Correlation Between Dow Jones and Netcare
Can any of the company-specific risk be diversified away by investing in both Dow Jones and Netcare at the same time? Although using a correlation coefficient on its own may not help to predict future stock returns, this module helps to understand the diversifiable risk of combining Dow Jones and Netcare into the same portfolio, which is an essential part of the fundamental portfolio management process.
By analyzing existing cross correlation between Dow Jones Industrial and Netcare, you can compare the effects of market volatilities on Dow Jones and Netcare and check how they will diversify away market risk if combined in the same portfolio for a given time horizon. You can also utilize pair trading strategies of matching a long position in Dow Jones with a short position of Netcare. Check out your portfolio center. Please also check ongoing floating volatility patterns of Dow Jones and Netcare.
Diversification Opportunities for Dow Jones and Netcare
Poor diversification
The 3 months correlation between Dow and Netcare is 0.62. Overlapping area represents the amount of risk that can be diversified away by holding Dow Jones Industrial and Netcare in the same portfolio, assuming nothing else is changed. The correlation between historical prices or returns on Netcare and Dow Jones is a relative statistical measure of the degree to which these equity instruments tend to move together. The correlation coefficient measures the extent to which returns on Dow Jones Industrial are associated (or correlated) with Netcare. Values of the correlation coefficient range from -1 to +1, where. The correlation of zero (0) is possible when the price movement of Netcare has no effect on the direction of Dow Jones i.e., Dow Jones and Netcare go up and down completely randomly.

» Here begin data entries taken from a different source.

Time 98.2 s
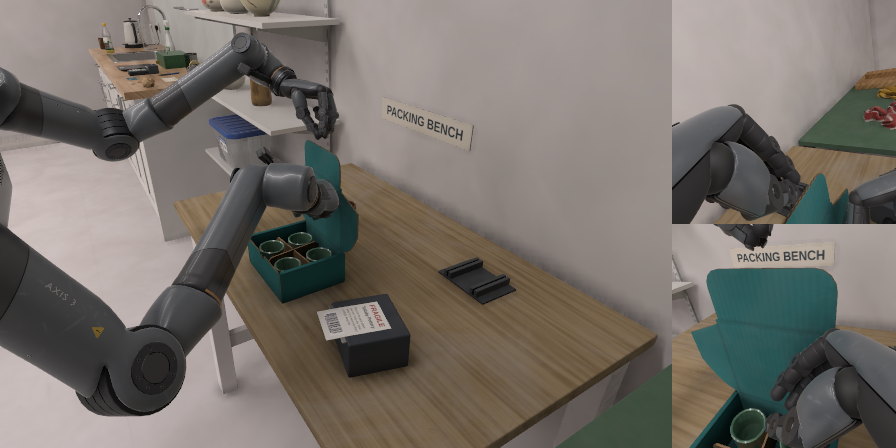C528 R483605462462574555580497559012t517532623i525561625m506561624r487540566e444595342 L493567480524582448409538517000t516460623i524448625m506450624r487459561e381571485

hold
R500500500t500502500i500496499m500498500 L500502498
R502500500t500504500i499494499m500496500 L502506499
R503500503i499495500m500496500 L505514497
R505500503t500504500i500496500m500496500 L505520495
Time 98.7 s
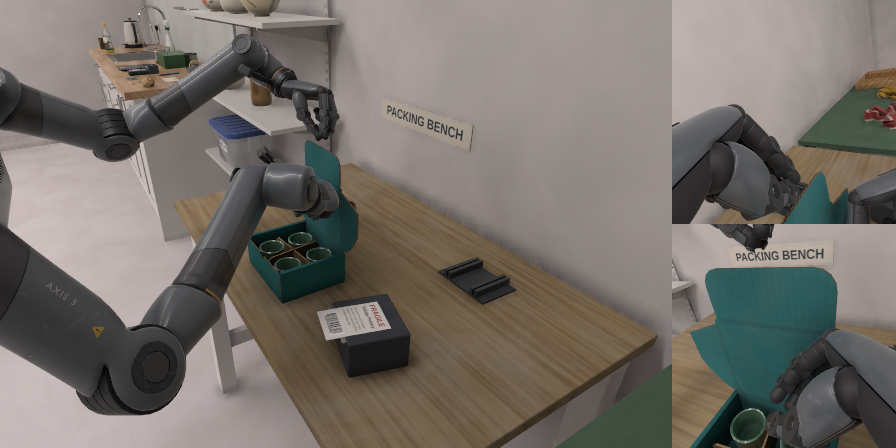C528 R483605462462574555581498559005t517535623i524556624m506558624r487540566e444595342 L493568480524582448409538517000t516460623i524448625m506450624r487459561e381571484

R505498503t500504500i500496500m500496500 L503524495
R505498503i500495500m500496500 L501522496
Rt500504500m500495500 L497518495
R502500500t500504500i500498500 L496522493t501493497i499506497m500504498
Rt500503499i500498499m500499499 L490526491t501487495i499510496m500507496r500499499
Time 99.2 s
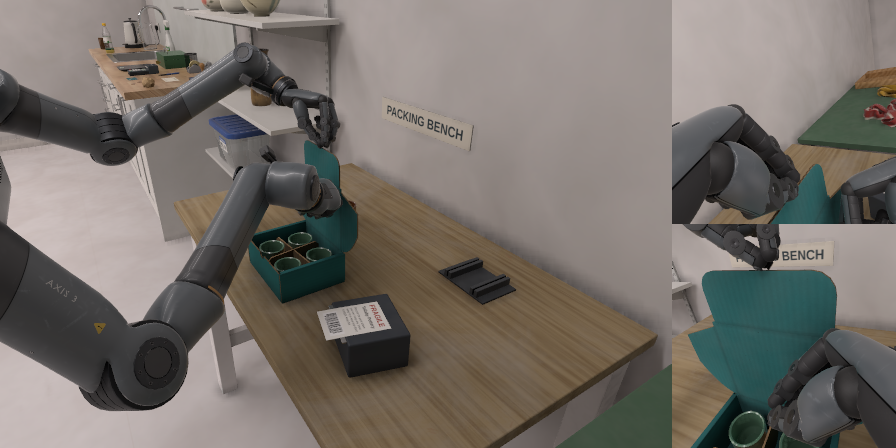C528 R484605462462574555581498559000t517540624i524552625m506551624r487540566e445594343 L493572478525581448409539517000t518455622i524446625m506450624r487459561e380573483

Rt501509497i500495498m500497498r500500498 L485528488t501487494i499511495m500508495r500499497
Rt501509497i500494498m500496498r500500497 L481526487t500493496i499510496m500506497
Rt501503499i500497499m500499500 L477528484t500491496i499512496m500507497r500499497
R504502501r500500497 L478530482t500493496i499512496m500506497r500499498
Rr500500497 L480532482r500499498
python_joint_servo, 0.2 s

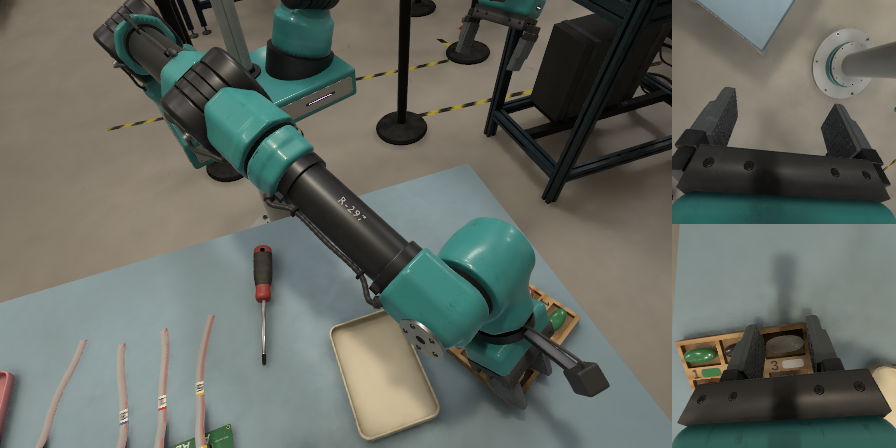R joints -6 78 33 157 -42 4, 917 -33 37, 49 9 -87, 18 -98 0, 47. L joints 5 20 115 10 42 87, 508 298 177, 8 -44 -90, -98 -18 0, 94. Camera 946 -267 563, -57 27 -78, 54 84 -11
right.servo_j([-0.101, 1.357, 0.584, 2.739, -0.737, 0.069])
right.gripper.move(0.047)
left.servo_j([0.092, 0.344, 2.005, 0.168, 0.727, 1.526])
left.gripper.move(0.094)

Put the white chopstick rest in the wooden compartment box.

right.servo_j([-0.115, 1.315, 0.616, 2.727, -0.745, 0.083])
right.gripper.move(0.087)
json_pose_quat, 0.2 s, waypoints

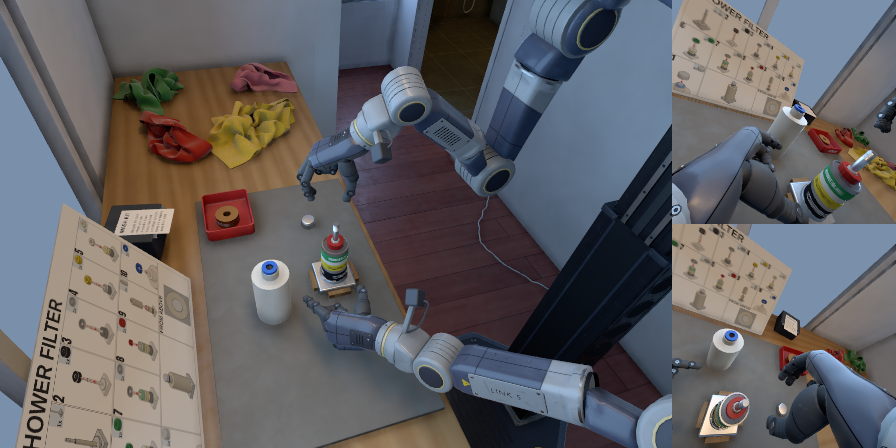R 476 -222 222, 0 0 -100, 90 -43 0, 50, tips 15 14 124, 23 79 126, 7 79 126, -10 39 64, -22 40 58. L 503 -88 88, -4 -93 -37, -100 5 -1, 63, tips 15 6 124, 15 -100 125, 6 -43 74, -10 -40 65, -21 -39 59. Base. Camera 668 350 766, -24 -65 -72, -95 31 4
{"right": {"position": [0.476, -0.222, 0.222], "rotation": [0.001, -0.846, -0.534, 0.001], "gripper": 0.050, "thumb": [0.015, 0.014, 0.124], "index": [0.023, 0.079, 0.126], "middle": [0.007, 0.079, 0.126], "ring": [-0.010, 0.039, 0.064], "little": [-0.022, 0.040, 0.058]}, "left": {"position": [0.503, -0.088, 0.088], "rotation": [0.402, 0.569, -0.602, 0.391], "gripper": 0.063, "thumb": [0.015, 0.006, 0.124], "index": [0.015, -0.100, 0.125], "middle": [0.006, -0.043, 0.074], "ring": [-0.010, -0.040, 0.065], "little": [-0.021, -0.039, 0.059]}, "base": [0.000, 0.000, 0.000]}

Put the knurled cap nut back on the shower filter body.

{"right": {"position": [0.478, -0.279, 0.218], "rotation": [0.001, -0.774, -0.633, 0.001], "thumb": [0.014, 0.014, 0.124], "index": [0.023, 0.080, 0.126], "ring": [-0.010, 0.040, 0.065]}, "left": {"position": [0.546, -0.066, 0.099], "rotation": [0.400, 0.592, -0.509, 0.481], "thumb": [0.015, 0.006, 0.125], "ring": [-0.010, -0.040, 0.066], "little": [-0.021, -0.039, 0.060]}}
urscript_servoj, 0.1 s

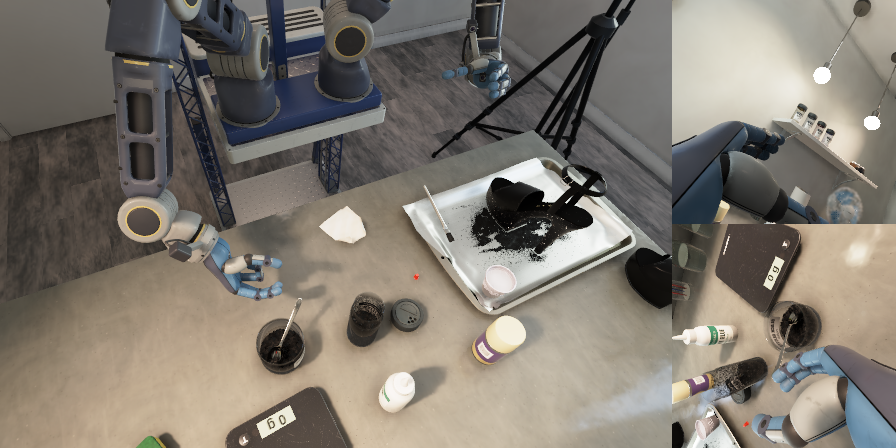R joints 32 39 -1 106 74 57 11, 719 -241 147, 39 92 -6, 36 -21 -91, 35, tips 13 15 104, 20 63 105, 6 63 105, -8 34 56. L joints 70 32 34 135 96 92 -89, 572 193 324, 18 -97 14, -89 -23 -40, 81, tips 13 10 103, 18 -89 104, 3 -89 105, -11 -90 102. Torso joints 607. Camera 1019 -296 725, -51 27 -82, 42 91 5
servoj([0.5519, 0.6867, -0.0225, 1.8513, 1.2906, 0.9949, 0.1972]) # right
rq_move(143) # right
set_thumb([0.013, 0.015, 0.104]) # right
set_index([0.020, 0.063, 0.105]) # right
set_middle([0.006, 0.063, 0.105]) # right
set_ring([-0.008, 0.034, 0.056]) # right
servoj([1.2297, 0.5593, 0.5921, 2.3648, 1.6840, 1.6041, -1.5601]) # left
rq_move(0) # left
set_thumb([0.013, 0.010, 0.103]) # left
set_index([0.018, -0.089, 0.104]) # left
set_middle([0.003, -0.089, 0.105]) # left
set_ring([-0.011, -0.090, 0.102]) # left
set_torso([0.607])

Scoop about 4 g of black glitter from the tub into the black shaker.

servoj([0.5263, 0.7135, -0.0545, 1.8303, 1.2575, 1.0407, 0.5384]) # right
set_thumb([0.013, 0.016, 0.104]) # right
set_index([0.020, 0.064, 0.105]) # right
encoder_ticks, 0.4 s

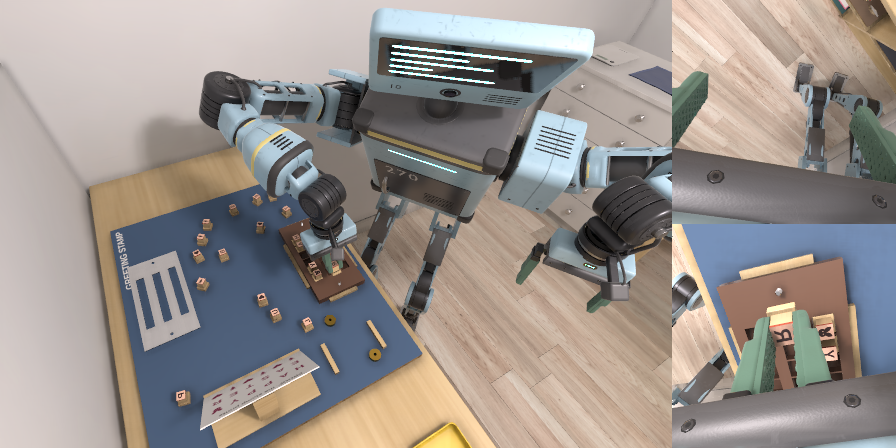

Pair Corralation between Dow Jones and Netcare
Assuming the 90 days trading horizon Dow Jones is expected to generate 1.68 times less return on investment than Netcare. But when comparing it to its historical volatility, Dow Jones Industrial is 1.92 times less risky than Netcare. It trades about 0.16 of its potential returns per unit of risk. Netcare is currently generating about 0.14 of returns per unit of risk over similar time horizon. If you would invest 115,000 in Netcare on September 1, 2024 and sell it today you would earn a total of 33,000 from holding Netcare or generate 28.7% return on investment over 90 days.
Time Period | 3 Months [change] |
Direction | Moves Together |
Strength | Significant |
Accuracy | 98.44% |
Values | Daily Returns |
Dow Jones Industrial vs. Netcare
Performance |
Timeline |
Dow Jones and Netcare Volatility Contrast
Predicted Return Density |
Returns |
Dow Jones Industrial
Pair trading matchups for Dow Jones
Netcare
Pair trading matchups for Netcare
Pair Trading with Dow Jones and Netcare
The main advantage of trading using opposite Dow Jones and Netcare positions is that it hedges away some unsystematic risk. Because of two separate transactions, even if Dow Jones position performs unexpectedly, Netcare can make up some of the losses. Pair trading also minimizes risk from directional movements in the market. For example, if an entire industry or sector drops because of unexpected headlines, the short position in Netcare will offset losses from the drop in Netcare's long position.Dow Jones vs. Catalyst Pharmaceuticals | Dow Jones vs. Sphere Entertainment Co | Dow Jones vs. National CineMedia | Dow Jones vs. Mink Therapeutics |
Netcare vs. HomeChoice Investments | Netcare vs. We Buy Cars | Netcare vs. Ascendis Health | Netcare vs. Astral Foods |
Check out your portfolio center.Note that this page's information should be used as a complementary analysis to find the right mix of equity instruments to add to your existing portfolios or create a brand new portfolio. You can also try the Equity Analysis module to research over 250,000 global equities including funds, stocks and ETFs to find investment opportunities.